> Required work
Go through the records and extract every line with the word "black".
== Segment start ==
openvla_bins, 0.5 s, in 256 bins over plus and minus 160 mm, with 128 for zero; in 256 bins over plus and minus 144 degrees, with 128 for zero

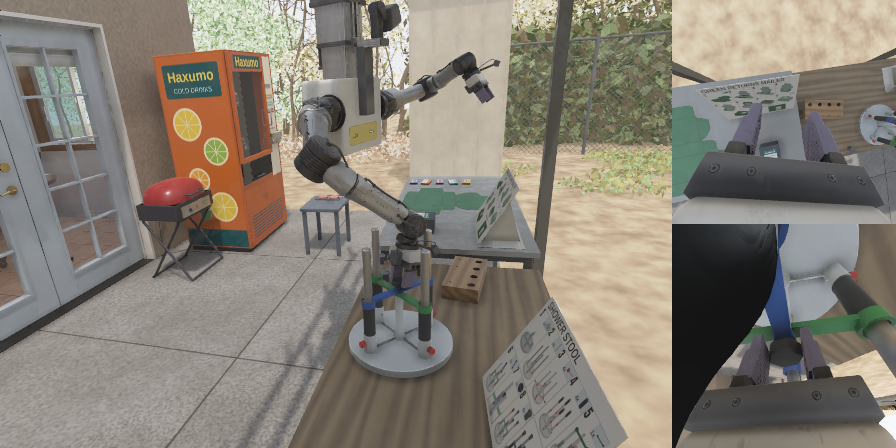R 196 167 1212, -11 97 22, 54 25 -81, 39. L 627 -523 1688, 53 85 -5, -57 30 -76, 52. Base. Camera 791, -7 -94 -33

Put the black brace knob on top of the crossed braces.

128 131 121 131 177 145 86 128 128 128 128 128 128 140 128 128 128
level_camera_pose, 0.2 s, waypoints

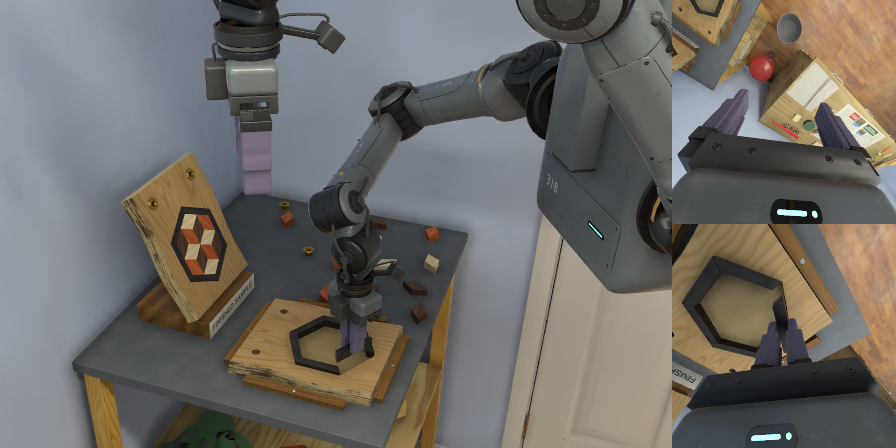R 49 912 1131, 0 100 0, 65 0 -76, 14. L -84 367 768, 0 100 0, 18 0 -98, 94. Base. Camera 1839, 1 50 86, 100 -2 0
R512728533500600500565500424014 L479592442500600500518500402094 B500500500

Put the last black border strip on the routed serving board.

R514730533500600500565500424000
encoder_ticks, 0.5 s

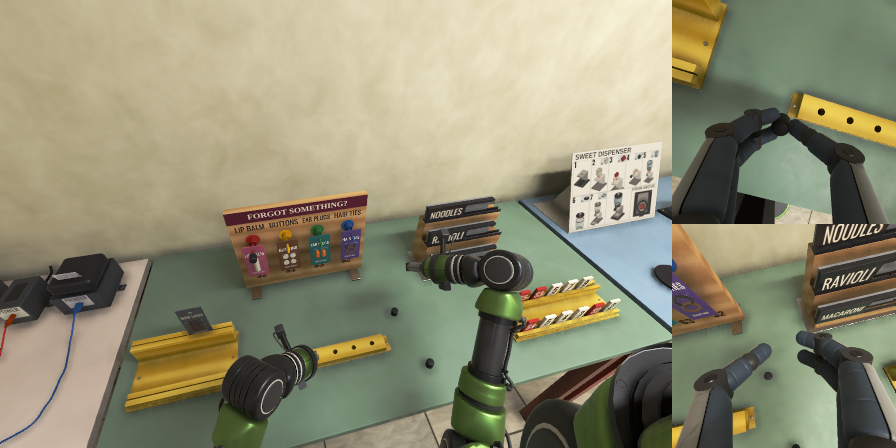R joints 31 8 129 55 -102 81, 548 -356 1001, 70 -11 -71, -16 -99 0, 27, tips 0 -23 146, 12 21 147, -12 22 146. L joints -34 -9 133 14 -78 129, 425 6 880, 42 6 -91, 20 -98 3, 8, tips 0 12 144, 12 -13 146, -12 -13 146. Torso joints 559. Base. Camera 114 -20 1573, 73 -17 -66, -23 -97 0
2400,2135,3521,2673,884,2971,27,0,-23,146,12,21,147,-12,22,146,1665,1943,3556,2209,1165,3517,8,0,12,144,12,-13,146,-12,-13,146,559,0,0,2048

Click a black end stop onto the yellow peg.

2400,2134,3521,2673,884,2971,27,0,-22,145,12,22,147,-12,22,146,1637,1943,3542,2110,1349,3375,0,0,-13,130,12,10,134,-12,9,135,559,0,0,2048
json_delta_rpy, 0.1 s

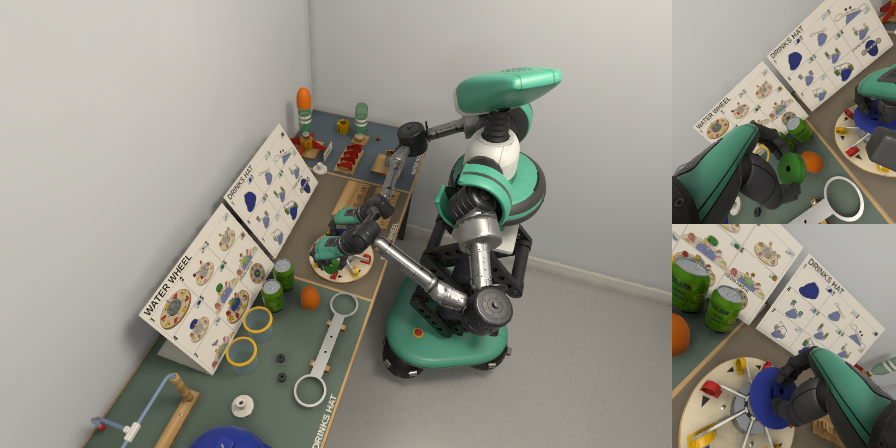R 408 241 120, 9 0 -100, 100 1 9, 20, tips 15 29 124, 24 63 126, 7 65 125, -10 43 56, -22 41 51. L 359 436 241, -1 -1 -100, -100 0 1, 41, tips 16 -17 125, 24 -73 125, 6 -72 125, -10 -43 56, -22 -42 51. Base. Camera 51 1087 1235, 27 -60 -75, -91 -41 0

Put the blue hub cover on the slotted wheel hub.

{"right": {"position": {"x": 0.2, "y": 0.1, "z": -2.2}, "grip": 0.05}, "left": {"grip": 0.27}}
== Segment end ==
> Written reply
Put the black brace knob on top of the crossed braces.
Put the last black border strip on the routed serving board.
Click a black end stop onto the yellow peg.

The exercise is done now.